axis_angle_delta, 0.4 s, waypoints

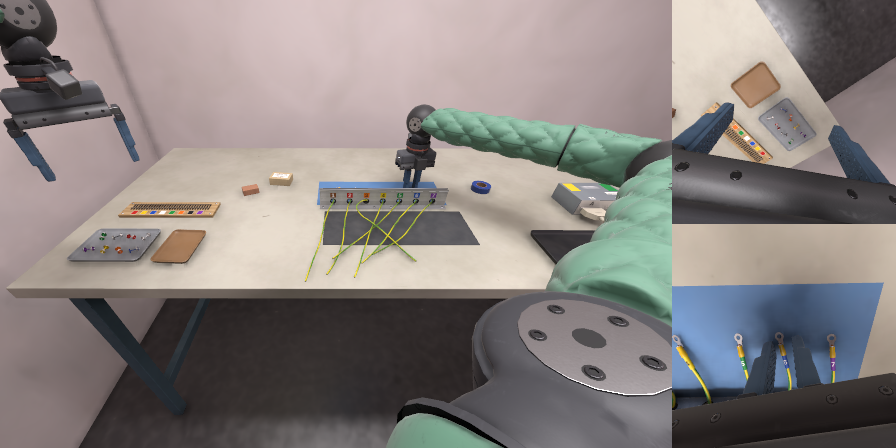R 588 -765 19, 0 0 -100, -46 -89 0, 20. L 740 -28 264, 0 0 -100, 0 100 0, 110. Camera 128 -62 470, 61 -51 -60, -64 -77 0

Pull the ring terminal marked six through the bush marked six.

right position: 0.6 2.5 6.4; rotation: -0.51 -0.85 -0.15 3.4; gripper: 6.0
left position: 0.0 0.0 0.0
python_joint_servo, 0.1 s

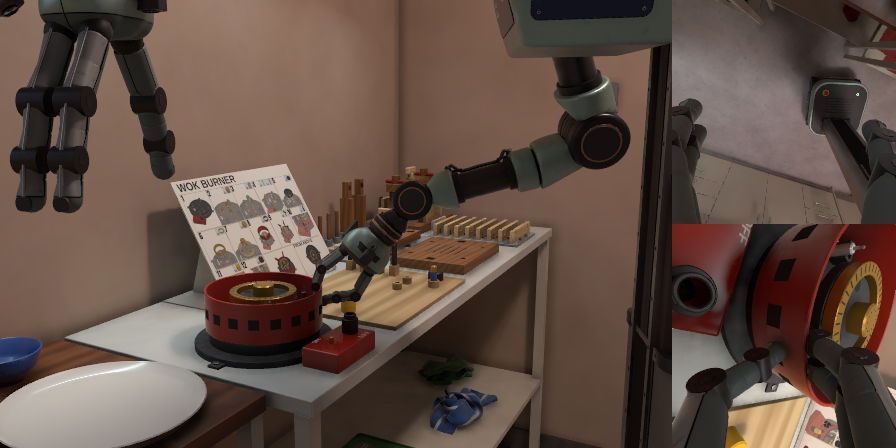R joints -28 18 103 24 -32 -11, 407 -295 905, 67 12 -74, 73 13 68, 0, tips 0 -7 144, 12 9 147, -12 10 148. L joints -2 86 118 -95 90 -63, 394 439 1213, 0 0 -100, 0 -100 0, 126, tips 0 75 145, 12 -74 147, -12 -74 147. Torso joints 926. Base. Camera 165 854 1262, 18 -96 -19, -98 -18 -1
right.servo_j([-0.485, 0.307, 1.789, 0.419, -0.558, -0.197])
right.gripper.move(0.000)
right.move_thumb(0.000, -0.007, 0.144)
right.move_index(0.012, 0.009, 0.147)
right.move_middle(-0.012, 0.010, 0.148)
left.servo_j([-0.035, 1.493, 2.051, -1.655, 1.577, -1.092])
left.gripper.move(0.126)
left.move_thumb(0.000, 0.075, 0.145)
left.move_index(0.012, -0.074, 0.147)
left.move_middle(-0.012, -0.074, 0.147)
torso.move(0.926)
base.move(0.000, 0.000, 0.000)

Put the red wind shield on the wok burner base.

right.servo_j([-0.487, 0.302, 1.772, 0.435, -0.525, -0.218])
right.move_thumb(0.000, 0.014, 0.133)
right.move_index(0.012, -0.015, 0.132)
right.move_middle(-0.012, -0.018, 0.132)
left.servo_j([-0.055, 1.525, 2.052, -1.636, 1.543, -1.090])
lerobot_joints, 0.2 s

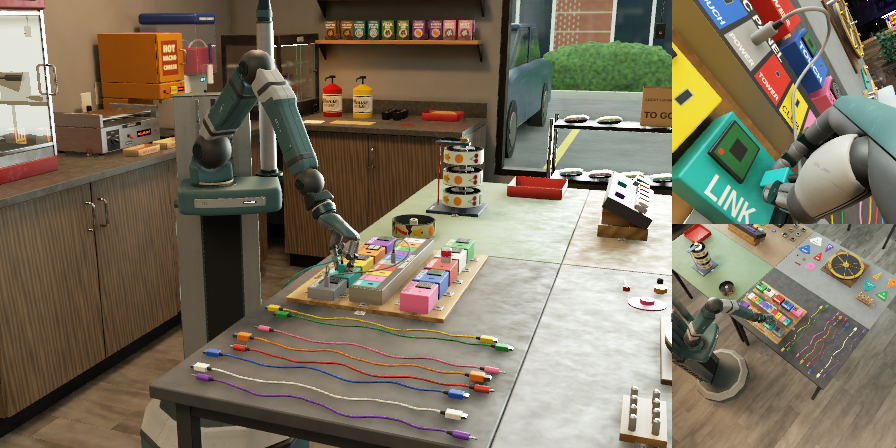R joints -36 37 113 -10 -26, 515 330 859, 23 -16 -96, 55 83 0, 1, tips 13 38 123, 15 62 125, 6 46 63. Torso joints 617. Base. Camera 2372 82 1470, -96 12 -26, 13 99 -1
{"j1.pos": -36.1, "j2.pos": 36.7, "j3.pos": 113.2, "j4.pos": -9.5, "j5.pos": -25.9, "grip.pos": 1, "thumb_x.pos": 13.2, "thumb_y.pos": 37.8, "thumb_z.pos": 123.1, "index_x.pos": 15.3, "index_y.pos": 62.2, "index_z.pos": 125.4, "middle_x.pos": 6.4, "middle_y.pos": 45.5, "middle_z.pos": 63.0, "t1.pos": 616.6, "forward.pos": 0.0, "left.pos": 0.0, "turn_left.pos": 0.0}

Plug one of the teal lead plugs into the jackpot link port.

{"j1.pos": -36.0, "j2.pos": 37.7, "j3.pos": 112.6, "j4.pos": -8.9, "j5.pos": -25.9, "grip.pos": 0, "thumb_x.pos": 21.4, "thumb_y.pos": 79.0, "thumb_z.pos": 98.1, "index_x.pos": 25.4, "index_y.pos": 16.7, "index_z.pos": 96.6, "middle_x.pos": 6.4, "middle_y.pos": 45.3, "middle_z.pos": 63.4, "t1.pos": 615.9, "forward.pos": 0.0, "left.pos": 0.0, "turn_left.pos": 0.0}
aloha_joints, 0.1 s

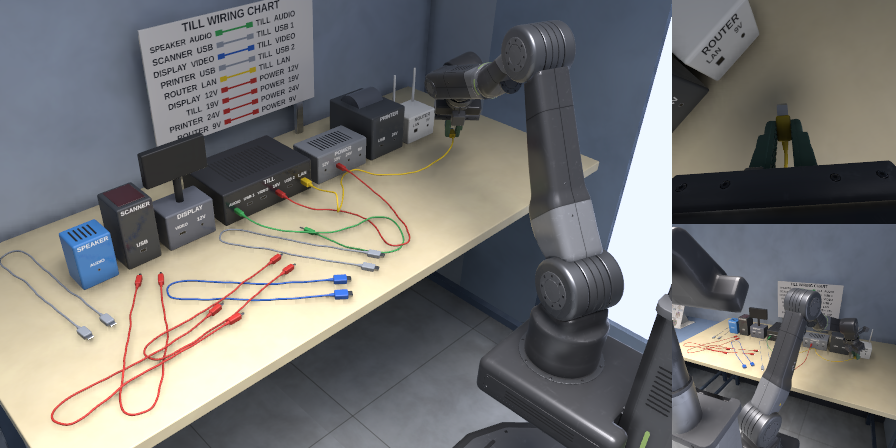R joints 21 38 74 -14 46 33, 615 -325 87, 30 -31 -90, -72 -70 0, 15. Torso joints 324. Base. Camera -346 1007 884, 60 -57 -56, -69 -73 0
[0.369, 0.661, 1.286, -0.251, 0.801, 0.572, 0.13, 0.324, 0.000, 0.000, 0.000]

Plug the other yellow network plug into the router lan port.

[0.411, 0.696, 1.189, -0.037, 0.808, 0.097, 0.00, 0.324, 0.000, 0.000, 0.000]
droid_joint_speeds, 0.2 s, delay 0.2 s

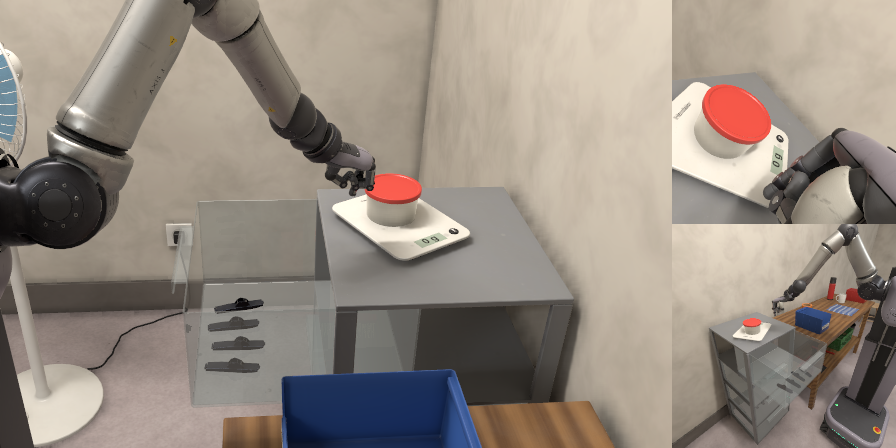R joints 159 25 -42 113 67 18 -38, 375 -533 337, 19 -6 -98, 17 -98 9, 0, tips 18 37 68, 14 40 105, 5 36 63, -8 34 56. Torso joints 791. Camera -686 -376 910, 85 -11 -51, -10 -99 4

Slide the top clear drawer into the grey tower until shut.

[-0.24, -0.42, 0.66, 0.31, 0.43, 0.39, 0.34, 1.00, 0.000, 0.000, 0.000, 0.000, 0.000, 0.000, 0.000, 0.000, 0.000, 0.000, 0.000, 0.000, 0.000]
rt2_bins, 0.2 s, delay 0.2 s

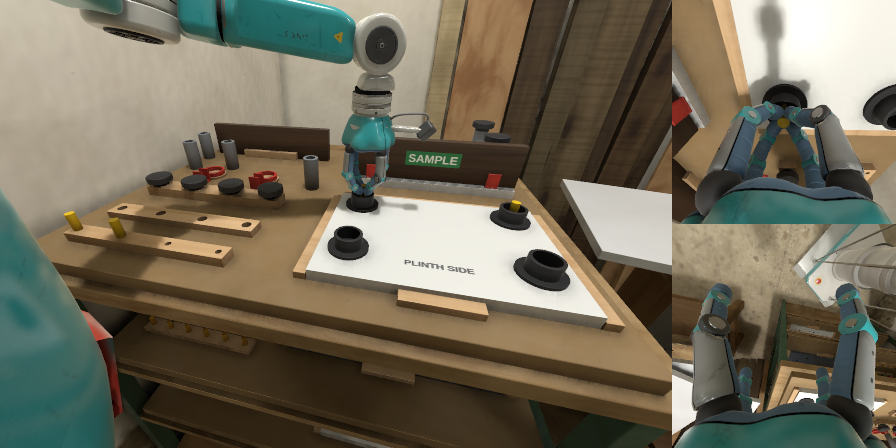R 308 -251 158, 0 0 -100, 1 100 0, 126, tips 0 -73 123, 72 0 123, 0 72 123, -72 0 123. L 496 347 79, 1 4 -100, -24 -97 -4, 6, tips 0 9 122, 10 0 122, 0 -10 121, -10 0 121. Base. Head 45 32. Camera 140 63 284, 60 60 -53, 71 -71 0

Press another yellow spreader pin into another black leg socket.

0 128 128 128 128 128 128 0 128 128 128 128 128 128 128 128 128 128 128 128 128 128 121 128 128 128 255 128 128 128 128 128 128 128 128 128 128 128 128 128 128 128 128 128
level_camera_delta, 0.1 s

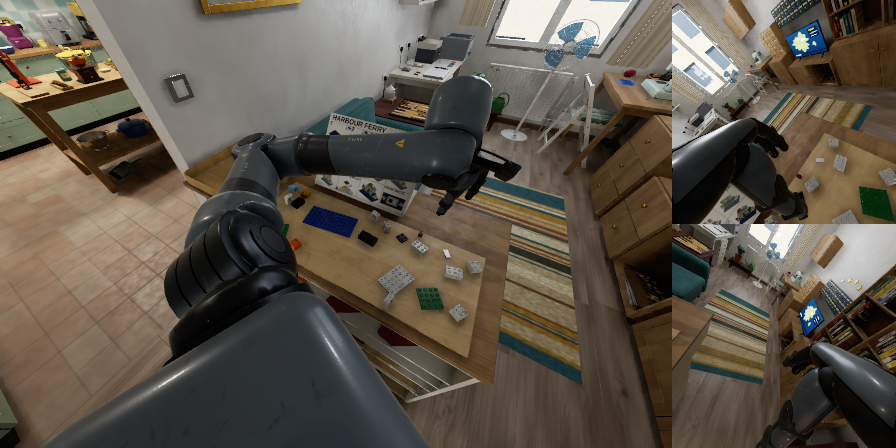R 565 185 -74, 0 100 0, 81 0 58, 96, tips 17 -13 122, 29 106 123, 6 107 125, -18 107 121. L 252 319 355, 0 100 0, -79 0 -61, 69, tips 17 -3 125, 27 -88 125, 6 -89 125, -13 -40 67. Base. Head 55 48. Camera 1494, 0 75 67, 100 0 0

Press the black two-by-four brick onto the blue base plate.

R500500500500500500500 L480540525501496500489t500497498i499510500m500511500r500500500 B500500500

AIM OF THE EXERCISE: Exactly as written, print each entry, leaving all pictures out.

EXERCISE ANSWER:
axis_angle_delta, 0.4 s, waypoints

R 588 -765 19, 0 0 -100, -46 -89 0, 20. L 740 -28 264, 0 0 -100, 0 100 0, 110. Camera 128 -62 470, 61 -51 -60, -64 -77 0

Pull the ring terminal marked six through the bush marked six.

right position: 0.6 2.5 6.4; rotation: -0.51 -0.85 -0.15 3.4; gripper: 6.0
left position: 0.0 0.0 0.0
python_joint_servo, 0.1 s

R joints -28 18 103 24 -32 -11, 407 -295 905, 67 12 -74, 73 13 68, 0, tips 0 -7 144, 12 9 147, -12 10 148. L joints -2 86 118 -95 90 -63, 394 439 1213, 0 0 -100, 0 -100 0, 126, tips 0 75 145, 12 -74 147, -12 -74 147. Torso joints 926. Base. Camera 165 854 1262, 18 -96 -19, -98 -18 -1
right.servo_j([-0.485, 0.307, 1.789, 0.419, -0.558, -0.197])
right.gripper.move(0.000)
right.move_thumb(0.000, -0.007, 0.144)
right.move_index(0.012, 0.009, 0.147)
right.move_middle(-0.012, 0.010, 0.148)
left.servo_j([-0.035, 1.493, 2.051, -1.655, 1.577, -1.092])
left.gripper.move(0.126)
left.move_thumb(0.000, 0.075, 0.145)
left.move_index(0.012, -0.074, 0.147)
left.move_middle(-0.012, -0.074, 0.147)
torso.move(0.926)
base.move(0.000, 0.000, 0.000)

Put the red wind shield on the wok burner base.

right.servo_j([-0.487, 0.302, 1.772, 0.435, -0.525, -0.218])
right.move_thumb(0.000, 0.014, 0.133)
right.move_index(0.012, -0.015, 0.132)
right.move_middle(-0.012, -0.018, 0.132)
left.servo_j([-0.055, 1.525, 2.052, -1.636, 1.543, -1.090])
lerobot_joints, 0.2 s

R joints -36 37 113 -10 -26, 515 330 859, 23 -16 -96, 55 83 0, 1, tips 13 38 123, 15 62 125, 6 46 63. Torso joints 617. Base. Camera 2372 82 1470, -96 12 -26, 13 99 -1
{"j1.pos": -36.1, "j2.pos": 36.7, "j3.pos": 113.2, "j4.pos": -9.5, "j5.pos": -25.9, "grip.pos": 1, "thumb_x.pos": 13.2, "thumb_y.pos": 37.8, "thumb_z.pos": 123.1, "index_x.pos": 15.3, "index_y.pos": 62.2, "index_z.pos": 125.4, "middle_x.pos": 6.4, "middle_y.pos": 45.5, "middle_z.pos": 63.0, "t1.pos": 616.6, "forward.pos": 0.0, "left.pos": 0.0, "turn_left.pos": 0.0}

Plug one of the teal lead plugs into the jackpot link port.

{"j1.pos": -36.0, "j2.pos": 37.7, "j3.pos": 112.6, "j4.pos": -8.9, "j5.pos": -25.9, "grip.pos": 0, "thumb_x.pos": 21.4, "thumb_y.pos": 79.0, "thumb_z.pos": 98.1, "index_x.pos": 25.4, "index_y.pos": 16.7, "index_z.pos": 96.6, "middle_x.pos": 6.4, "middle_y.pos": 45.3, "middle_z.pos": 63.4, "t1.pos": 615.9, "forward.pos": 0.0, "left.pos": 0.0, "turn_left.pos": 0.0}
aloha_joints, 0.1 s

R joints 21 38 74 -14 46 33, 615 -325 87, 30 -31 -90, -72 -70 0, 15. Torso joints 324. Base. Camera -346 1007 884, 60 -57 -56, -69 -73 0
[0.369, 0.661, 1.286, -0.251, 0.801, 0.572, 0.13, 0.324, 0.000, 0.000, 0.000]

Plug the other yellow network plug into the router lan port.

[0.411, 0.696, 1.189, -0.037, 0.808, 0.097, 0.00, 0.324, 0.000, 0.000, 0.000]
droid_joint_speeds, 0.2 s, delay 0.2 s

R joints 159 25 -42 113 67 18 -38, 375 -533 337, 19 -6 -98, 17 -98 9, 0, tips 18 37 68, 14 40 105, 5 36 63, -8 34 56. Torso joints 791. Camera -686 -376 910, 85 -11 -51, -10 -99 4

Slide the top clear drawer into the grey tower until shut.

[-0.24, -0.42, 0.66, 0.31, 0.43, 0.39, 0.34, 1.00, 0.000, 0.000, 0.000, 0.000, 0.000, 0.000, 0.000, 0.000, 0.000, 0.000, 0.000, 0.000, 0.000]
rt2_bins, 0.2 s, delay 0.2 s

R 308 -251 158, 0 0 -100, 1 100 0, 126, tips 0 -73 123, 72 0 123, 0 72 123, -72 0 123. L 496 347 79, 1 4 -100, -24 -97 -4, 6, tips 0 9 122, 10 0 122, 0 -10 121, -10 0 121. Base. Head 45 32. Camera 140 63 284, 60 60 -53, 71 -71 0

Press another yellow spreader pin into another black leg socket.

0 128 128 128 128 128 128 0 128 128 128 128 128 128 128 128 128 128 128 128 128 128 121 128 128 128 255 128 128 128 128 128 128 128 128 128 128 128 128 128 128 128 128 128
level_camera_delta, 0.1 s

R 565 185 -74, 0 100 0, 81 0 58, 96, tips 17 -13 122, 29 106 123, 6 107 125, -18 107 121. L 252 319 355, 0 100 0, -79 0 -61, 69, tips 17 -3 125, 27 -88 125, 6 -89 125, -13 -40 67. Base. Head 55 48. Camera 1494, 0 75 67, 100 0 0

Press the black two-by-four brick onto the blue base plate.

R500500500500500500500 L480540525501496500489t500497498i499510500m500511500r500500500 B500500500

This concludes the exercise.